How Do You Know Your System is Secure?

Proactive threat hunting leverages tools, data, and people for better security outcomes

By Andrew Brooks, VP of Information Security

Organizations usually address security threats in one of three ways: proactively, reactively, and sometimes not at all (excluding formal evaluation frameworks, such as Building Security in Maturity Model [BSIMM]).

In organizations with no security program, the ability to detect and respond to threats is non-existent. Absent a security program, these organizations are reliant on external and often unrelated entities to notify them of a security incident in their environment.

With a reactive security program, companies are able to detect attacks on systems and networks, and (hopefully) respond appropriately.

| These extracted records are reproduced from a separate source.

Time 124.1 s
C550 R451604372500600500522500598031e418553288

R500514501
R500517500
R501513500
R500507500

In an organization with a proactive approach to security, the most mature of the three, special tools and processes are put in place so that security staff can leverage data and analytics to identify threats that are otherwise undetectable with other tools.

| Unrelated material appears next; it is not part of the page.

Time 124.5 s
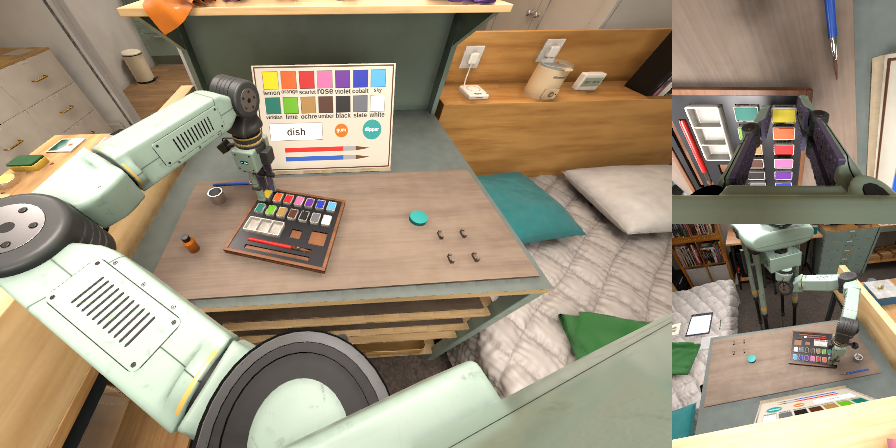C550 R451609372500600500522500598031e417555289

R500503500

This combination of tools, data, and people, is known as threat hunting. For organizations outsourcing services — and thus risk — to third-party vendors, make sure you are asking these vendors what technologies and approaches they use for proactive threat hunting to ensure your constituent data stays secure.

Humans: Far From Obsolete!

The easiest way to define threat hunting is as a tool-assisted activity led by humans. Threat hunting is designed to augment things security products cannot do alone. The human component of these processes is arguably the most important.

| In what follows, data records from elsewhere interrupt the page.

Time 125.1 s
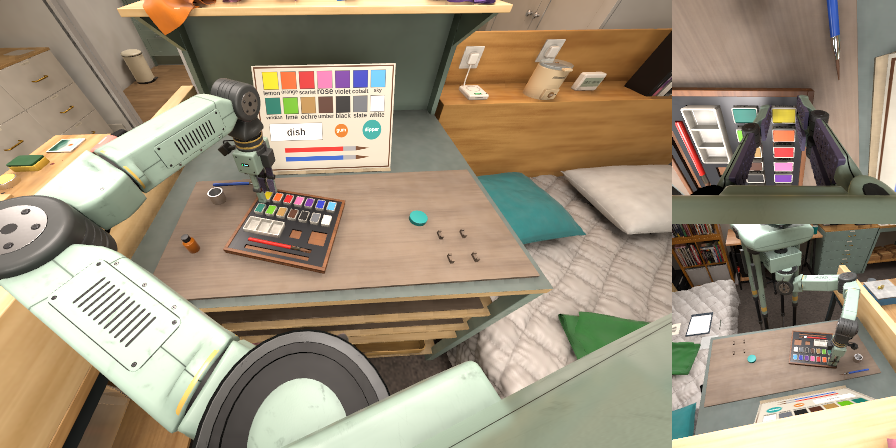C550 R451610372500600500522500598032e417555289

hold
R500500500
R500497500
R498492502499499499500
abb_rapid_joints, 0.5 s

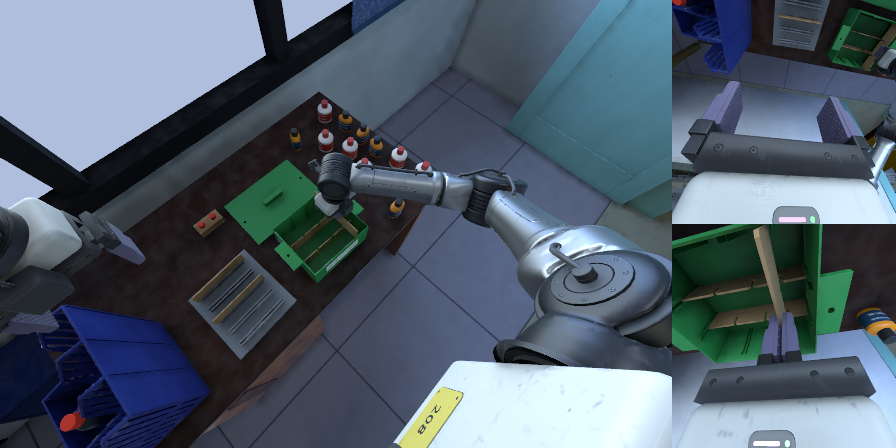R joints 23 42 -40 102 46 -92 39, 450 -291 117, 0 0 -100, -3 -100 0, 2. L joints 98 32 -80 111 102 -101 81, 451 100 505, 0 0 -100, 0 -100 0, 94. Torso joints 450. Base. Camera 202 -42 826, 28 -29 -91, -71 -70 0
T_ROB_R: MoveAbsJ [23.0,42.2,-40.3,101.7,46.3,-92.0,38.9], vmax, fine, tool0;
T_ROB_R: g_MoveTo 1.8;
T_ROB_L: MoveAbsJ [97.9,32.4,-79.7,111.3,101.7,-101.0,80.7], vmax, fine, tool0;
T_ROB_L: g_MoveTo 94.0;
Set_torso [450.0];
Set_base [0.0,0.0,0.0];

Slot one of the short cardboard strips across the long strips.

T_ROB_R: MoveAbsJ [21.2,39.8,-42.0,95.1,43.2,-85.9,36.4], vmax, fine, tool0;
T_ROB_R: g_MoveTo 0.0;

People can look at event data in a given context and determine whether or not behavior or event data is suspicious. People can also leverage large datasets to build out custom detection mechanisms that are unique to each company or environment.

Traditionally, incident response programs were predicated on waiting for something bad to happen, for that bad thing to be conveyed to the security team, and thus begins the incident response process. Because threat hunting is proactive, rather than waiting to be informed of an incident, threat hunters can interrogate data and look for anomalies, such as unusual usernames, anomalous DNS activity, process names, network communications, and much more.

As security staff investigates anomalous events, they can escalate and prioritize the data as needed. In some cases, anomalous data can be reduced to an improperly configured network device or application. But in other situations, threat hunting may identify advanced attackers actively exploiting your network and systems.

Using Tools for Threat Hunting

The security tools market has always tried to keep with industry trends, and threat hunting is no different. There are dozens of established and emergent vendors that position their products or services to solve threat hunting for organizations of all sizes and verticals. Beyond the product and tooling considerations, when building a threat hunting program, consider how adopting this practice can help you have more confidence in your security posture.

If you’re asking yourself, “where do I start,” I would strongly recommend reviewing the MITRE ATT&CK framework. The MITRE ATT&CK framework can help you start identifying attacker behaviors and help you develop threat hunting tactics specific to your environment. The adversary tactics described in ATT&CK can also help you evaluate tools as you continue to develop your program and capabilities.

Threat Hunting in the Public Sector

As to why threat hunting is important to CityBase, we are all citizens and consumers of municipal technology. As government agencies outsource risk to third parties, it is in everyone’s best interest to ensure that governments are partnering with secure vendors.